As a scientist I perform molecular biological and histotechnological research on the structure and function of conventional (e.g., right-handed B-DNA), alternative (e.g., Z-DNA) and multi-stranded (e.g., triplex DNA) DNA and RNA molecules, in both normal and diseased tissue [e.g., eye (ocular lens) (cataracts), and skin (epidermis) (e.g., melanoma, Xeroderma Pigmentosum)].

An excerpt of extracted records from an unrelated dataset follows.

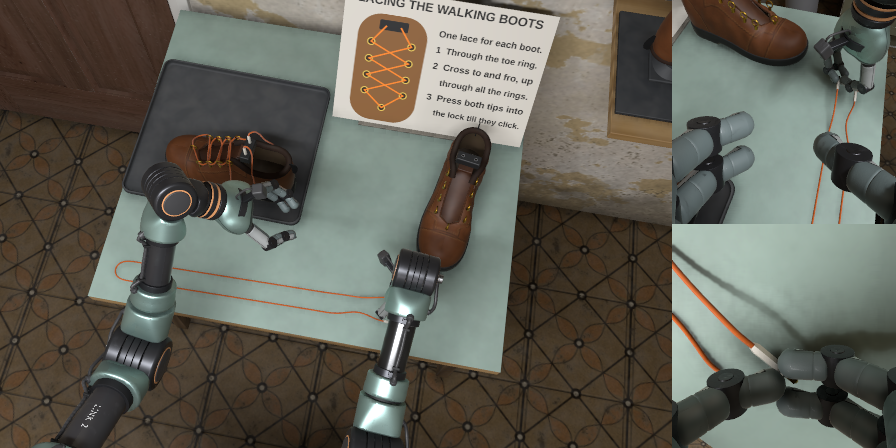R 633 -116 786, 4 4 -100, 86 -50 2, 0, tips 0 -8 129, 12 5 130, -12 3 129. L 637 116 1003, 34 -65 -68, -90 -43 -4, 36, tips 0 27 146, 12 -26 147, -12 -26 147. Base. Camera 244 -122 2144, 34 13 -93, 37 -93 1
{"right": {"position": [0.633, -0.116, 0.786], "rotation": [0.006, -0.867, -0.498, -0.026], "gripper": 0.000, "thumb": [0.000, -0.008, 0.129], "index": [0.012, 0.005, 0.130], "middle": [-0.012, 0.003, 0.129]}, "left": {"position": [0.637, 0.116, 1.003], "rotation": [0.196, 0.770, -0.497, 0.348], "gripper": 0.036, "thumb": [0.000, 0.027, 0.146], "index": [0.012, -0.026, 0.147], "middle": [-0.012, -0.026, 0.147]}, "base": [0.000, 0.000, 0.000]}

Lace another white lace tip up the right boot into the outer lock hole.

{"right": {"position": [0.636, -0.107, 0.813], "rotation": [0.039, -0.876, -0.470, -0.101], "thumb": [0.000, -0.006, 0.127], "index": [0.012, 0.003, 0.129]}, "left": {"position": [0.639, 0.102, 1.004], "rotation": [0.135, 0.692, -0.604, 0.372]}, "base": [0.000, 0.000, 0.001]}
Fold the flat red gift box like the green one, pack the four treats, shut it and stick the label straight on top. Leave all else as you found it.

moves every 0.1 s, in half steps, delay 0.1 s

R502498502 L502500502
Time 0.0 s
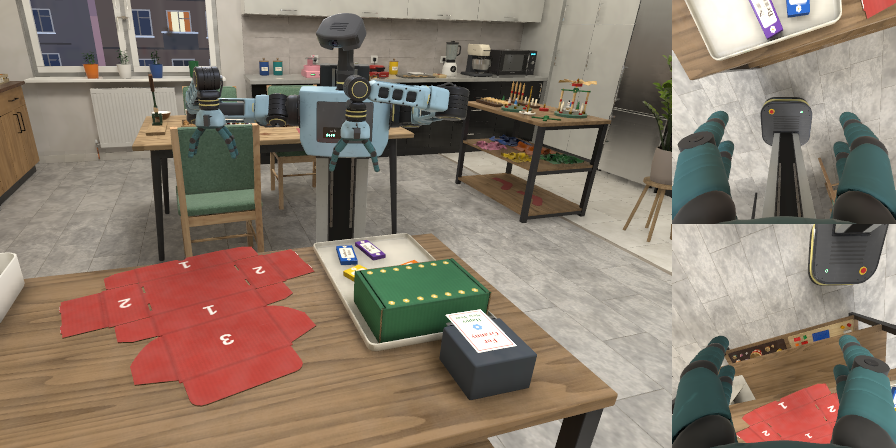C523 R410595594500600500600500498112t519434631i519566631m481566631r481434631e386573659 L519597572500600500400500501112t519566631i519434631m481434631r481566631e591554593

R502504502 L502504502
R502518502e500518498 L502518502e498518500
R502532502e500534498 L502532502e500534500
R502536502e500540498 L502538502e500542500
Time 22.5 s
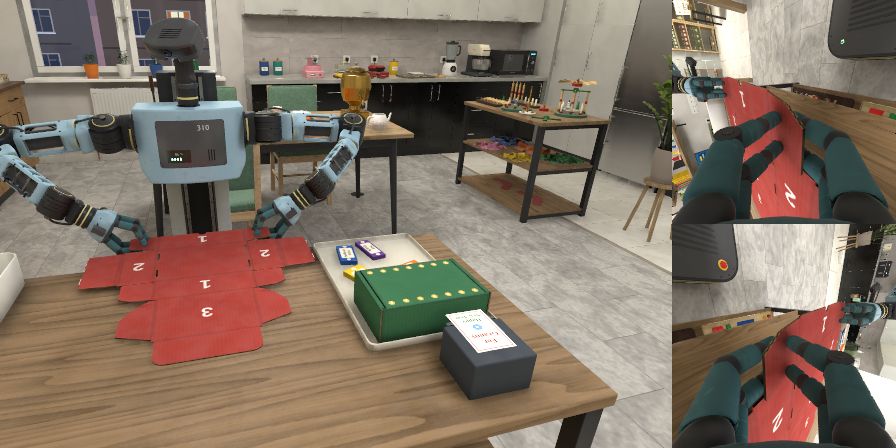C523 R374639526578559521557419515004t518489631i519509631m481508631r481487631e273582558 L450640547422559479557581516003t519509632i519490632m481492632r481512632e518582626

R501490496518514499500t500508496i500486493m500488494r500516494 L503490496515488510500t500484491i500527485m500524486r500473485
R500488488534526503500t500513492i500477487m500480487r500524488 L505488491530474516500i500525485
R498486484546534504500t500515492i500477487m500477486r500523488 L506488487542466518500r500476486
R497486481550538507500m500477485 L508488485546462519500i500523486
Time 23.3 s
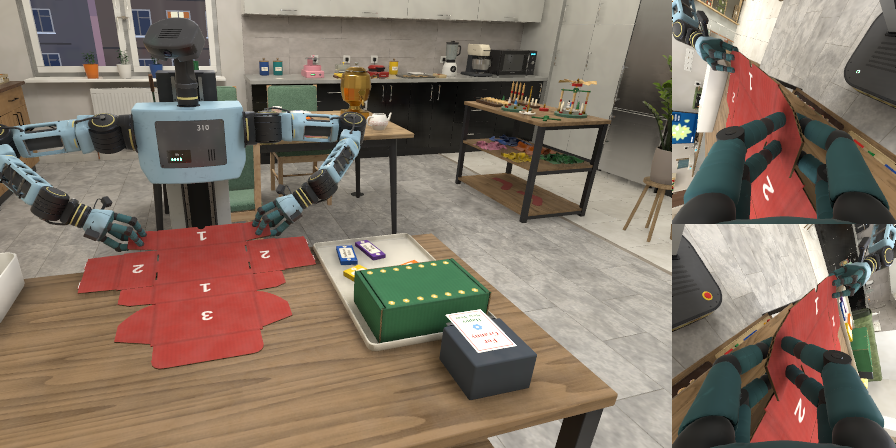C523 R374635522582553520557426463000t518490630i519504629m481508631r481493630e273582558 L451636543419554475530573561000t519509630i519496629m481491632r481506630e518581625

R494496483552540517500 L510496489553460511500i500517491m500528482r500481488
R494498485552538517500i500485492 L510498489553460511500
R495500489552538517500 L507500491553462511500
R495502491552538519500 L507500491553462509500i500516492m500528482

As a nucleic acid nanotechnologist, I develop the next generation of DNA and RNA microarrays [i.e., Novel multistranded and alternative DNA, RNA and plasmid microarrays (transitional structural nucleic acid microarrays)]. This involves new ways of immobilizing intact, non-denatured unaltered nucleic acids to enhanced substrate surfaces. In addition I am also involved in developing techniques that can be used with the novel microarrays, viz., original genomic and proteomic techniques/methods (i.e., transitional structural chemogenomics, transitional structural chemoproteomics, transitional structural pharmacogenomics, transitional structural pharmacoproteomics).
Furthermore, I develop novel approaches to fixing tissues for superior histotechnological processing of preserved DNA, RNA and nucleic acid-protein complexes in tissues. These tissues can then be better characterized immunohistochemically and histochemically for the presence of nucleic acids. Presently, I am trying to manufacture the novel microarrays using standard industry equipment and locating companies interested in licensing the Gagna/NYIT patent (i.e., Method for immobilizing multistranded nucleic acid molecules by modifying more than one strand thereof, and binding each strand to a solid support: August 30, 2005 - 6,936,461).